ORDONNANCE DE CLÔTURE : rendue le 18 Octobre 2023
EXPOSÉ DES FAITS
Mme [X] [R], née le 5 octobre 1965, a été embauchée par contrat de travail à durée indéterminée à temps partiel de 30 heures par semaine, à compter du 16 août 2004, en qualité de vendeuse, par la société Riu Aublet et Compagnie, qui applique la convention collective des maisons à succursales de vente au détail d'habillement et emploie de façon habituelle au moins onze salariés. Elle était affectée au magasin de [Localité 5].
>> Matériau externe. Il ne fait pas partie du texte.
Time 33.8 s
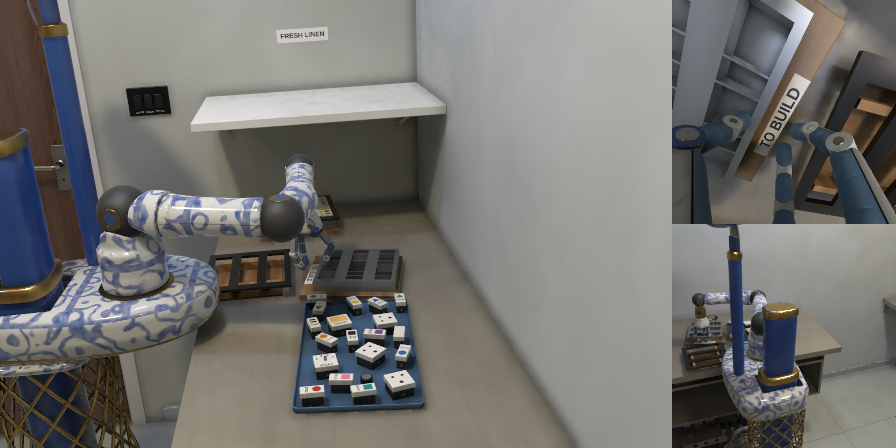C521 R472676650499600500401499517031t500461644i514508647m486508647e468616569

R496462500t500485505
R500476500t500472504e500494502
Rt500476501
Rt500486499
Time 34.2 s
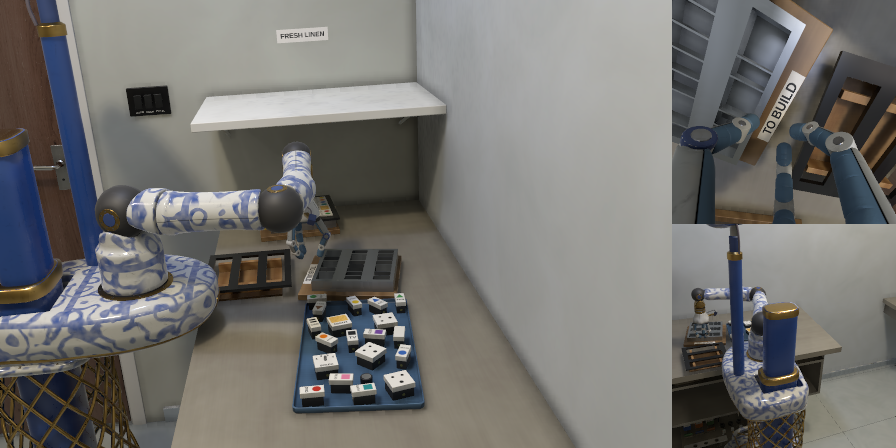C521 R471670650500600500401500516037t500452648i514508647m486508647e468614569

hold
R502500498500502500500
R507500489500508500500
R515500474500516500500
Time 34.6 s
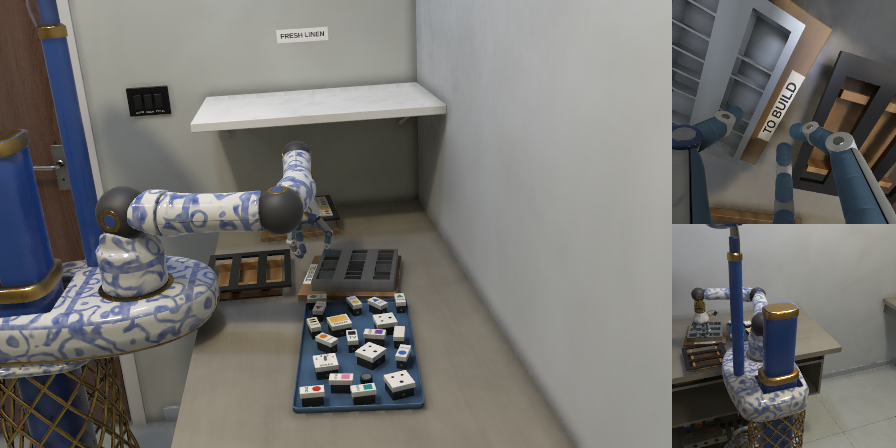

Par courrier du 2 décembre 2019, la société Riu Aublet et Compagnie a informé Mme [R] de la fermeture du magasin de [Localité 5]-[Localité 6] et lui a annoncé sa mutation au sein du magasin de [Localité 7] à compter du 1er janvier 2020.
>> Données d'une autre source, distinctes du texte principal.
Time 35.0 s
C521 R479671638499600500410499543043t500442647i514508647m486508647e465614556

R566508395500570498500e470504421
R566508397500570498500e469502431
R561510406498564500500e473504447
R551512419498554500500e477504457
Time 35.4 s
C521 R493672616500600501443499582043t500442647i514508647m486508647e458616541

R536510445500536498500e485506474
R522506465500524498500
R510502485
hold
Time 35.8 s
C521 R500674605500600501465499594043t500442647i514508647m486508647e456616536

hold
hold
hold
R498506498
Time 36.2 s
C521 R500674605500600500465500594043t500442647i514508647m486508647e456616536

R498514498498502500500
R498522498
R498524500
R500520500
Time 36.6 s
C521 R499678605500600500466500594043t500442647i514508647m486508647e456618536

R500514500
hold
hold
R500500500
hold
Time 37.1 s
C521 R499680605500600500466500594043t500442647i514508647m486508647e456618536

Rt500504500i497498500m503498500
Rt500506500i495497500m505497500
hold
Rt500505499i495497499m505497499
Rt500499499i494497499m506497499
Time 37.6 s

Par courrier du 18 décembre 2019, Mme [R] a averti son employeur qu'elle refusait sa mutation. Elle ne s'est pas présentée au magasin de [Localité 7].
Elle a été convoquée par lettre du 27 décembre 2019 à un entretien préalable à un éventuel licenciement le 9 janvier 2020. Son licenciement lui a été notifié par lettre recommandée en date du 14 janvier 2021, motivée par le refus de sa mutation, non constitutive d'une modification de son contrat de travail, exprimé par son courrier du 18 décembre 2019 et maintenu lors de l'entretien préalable.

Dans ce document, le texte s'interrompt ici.